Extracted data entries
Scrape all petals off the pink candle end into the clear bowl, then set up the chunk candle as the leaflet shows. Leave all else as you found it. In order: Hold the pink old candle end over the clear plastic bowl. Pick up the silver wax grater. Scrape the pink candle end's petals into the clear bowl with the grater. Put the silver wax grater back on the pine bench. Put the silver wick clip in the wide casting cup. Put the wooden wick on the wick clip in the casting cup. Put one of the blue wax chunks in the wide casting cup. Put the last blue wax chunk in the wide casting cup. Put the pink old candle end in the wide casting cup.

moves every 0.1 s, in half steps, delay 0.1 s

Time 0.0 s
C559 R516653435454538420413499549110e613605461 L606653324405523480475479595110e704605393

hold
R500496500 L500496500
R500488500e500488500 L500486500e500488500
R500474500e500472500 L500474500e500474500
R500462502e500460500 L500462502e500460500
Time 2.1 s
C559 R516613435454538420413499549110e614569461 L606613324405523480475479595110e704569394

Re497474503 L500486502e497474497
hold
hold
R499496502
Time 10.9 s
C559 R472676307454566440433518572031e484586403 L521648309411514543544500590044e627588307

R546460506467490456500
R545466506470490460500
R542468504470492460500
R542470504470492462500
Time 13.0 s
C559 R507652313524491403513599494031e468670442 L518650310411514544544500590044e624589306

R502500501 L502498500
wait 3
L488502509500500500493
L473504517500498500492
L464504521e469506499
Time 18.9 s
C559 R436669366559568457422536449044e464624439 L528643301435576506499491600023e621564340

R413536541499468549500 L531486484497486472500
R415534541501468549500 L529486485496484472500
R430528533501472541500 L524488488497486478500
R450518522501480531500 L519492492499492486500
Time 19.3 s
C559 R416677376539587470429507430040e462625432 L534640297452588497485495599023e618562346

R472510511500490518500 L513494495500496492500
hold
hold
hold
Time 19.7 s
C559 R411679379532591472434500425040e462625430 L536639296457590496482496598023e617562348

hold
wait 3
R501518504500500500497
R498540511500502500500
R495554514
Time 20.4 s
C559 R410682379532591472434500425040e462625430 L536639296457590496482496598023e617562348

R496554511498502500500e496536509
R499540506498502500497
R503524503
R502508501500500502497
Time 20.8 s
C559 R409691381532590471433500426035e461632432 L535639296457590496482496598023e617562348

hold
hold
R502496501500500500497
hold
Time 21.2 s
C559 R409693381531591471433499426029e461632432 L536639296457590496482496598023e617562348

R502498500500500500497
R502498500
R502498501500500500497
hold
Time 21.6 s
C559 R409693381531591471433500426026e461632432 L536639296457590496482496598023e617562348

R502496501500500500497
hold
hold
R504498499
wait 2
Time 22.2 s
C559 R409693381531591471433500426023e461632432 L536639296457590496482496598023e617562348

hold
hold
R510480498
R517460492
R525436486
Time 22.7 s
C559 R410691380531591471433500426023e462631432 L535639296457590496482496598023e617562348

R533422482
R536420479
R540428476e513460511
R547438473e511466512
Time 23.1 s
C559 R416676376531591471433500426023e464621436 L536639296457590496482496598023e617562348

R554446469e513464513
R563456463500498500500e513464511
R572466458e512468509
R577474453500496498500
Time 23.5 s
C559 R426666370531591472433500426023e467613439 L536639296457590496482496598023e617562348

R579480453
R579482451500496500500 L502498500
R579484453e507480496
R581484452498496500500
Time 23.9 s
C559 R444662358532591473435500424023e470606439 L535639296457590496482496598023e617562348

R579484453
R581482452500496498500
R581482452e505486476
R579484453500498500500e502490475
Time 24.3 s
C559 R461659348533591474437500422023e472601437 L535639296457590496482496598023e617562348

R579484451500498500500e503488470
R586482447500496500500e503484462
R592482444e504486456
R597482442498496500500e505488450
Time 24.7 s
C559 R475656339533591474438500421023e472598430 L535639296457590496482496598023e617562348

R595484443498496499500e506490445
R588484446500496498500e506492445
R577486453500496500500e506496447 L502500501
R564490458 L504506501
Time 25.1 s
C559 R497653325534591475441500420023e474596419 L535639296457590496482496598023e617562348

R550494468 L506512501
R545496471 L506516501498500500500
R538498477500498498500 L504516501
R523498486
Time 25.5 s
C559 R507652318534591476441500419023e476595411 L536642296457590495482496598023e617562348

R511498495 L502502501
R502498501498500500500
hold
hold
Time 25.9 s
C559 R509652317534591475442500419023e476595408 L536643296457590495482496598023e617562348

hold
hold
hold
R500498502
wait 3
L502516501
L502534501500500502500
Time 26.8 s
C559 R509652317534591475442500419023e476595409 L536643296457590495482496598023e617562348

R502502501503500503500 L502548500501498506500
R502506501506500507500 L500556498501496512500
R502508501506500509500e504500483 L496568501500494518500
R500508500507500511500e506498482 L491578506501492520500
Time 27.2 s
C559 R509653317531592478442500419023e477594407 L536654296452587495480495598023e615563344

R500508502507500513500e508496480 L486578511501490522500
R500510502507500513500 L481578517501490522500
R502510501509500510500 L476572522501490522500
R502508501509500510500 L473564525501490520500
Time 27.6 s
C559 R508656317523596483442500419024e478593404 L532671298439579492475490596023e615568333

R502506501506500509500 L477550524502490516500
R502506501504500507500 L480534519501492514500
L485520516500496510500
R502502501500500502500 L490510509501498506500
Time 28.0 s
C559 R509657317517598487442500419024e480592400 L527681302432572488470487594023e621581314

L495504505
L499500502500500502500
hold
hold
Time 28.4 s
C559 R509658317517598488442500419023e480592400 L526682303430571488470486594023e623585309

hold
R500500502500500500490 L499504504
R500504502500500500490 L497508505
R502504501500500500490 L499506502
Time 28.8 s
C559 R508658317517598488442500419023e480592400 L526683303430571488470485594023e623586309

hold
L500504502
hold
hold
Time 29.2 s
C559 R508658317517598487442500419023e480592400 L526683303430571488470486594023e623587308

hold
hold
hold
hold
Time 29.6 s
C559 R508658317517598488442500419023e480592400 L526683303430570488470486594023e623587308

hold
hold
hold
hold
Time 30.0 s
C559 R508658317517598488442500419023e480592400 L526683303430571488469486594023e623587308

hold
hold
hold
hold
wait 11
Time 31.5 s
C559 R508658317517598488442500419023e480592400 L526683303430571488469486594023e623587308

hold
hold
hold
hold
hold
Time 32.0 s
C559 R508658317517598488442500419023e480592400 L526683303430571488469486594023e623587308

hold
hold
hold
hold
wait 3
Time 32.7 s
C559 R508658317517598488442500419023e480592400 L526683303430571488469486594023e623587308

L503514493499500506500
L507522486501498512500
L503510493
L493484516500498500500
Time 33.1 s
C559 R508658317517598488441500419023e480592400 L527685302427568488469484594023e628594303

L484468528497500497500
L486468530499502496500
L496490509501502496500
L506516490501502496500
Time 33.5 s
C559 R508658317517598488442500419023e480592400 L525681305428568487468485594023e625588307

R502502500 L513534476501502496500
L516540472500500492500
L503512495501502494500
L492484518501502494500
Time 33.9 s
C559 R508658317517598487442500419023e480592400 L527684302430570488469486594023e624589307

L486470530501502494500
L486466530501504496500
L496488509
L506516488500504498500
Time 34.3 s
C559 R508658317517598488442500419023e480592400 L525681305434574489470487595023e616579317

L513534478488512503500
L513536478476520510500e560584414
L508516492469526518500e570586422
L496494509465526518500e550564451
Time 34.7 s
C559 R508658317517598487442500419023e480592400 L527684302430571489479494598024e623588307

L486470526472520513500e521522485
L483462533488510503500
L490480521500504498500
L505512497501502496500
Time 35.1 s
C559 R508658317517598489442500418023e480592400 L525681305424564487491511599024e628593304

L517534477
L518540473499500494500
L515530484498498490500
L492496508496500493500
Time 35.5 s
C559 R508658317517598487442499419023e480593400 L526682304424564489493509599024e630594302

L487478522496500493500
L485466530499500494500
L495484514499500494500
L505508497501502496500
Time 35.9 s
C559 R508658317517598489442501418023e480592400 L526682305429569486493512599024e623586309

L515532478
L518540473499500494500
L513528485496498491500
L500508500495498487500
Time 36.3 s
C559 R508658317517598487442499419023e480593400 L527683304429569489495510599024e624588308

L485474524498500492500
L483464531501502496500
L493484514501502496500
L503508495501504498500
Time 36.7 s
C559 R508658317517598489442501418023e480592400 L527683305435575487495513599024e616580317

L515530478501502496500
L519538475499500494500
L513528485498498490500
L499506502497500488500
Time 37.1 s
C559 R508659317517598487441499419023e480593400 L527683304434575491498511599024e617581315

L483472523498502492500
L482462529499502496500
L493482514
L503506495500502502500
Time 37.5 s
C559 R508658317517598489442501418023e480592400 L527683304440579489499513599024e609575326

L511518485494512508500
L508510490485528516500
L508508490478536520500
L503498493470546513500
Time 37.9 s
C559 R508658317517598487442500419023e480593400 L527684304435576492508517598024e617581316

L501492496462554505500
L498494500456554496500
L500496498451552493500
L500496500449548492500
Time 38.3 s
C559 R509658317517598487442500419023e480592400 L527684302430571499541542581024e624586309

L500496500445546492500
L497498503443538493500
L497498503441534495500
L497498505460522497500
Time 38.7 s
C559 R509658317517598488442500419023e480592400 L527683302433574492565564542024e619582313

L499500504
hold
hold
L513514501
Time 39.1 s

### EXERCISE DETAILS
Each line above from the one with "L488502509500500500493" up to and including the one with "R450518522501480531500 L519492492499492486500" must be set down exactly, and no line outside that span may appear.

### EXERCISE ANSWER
L488502509500500500493
L473504517500498500492
L464504521e469506499
Time 18.9 s
C559 R436669366559568457422536449044e464624439 L528643301435576506499491600023e621564340

R413536541499468549500 L531486484497486472500
R415534541501468549500 L529486485496484472500
R430528533501472541500 L524488488497486478500
R450518522501480531500 L519492492499492486500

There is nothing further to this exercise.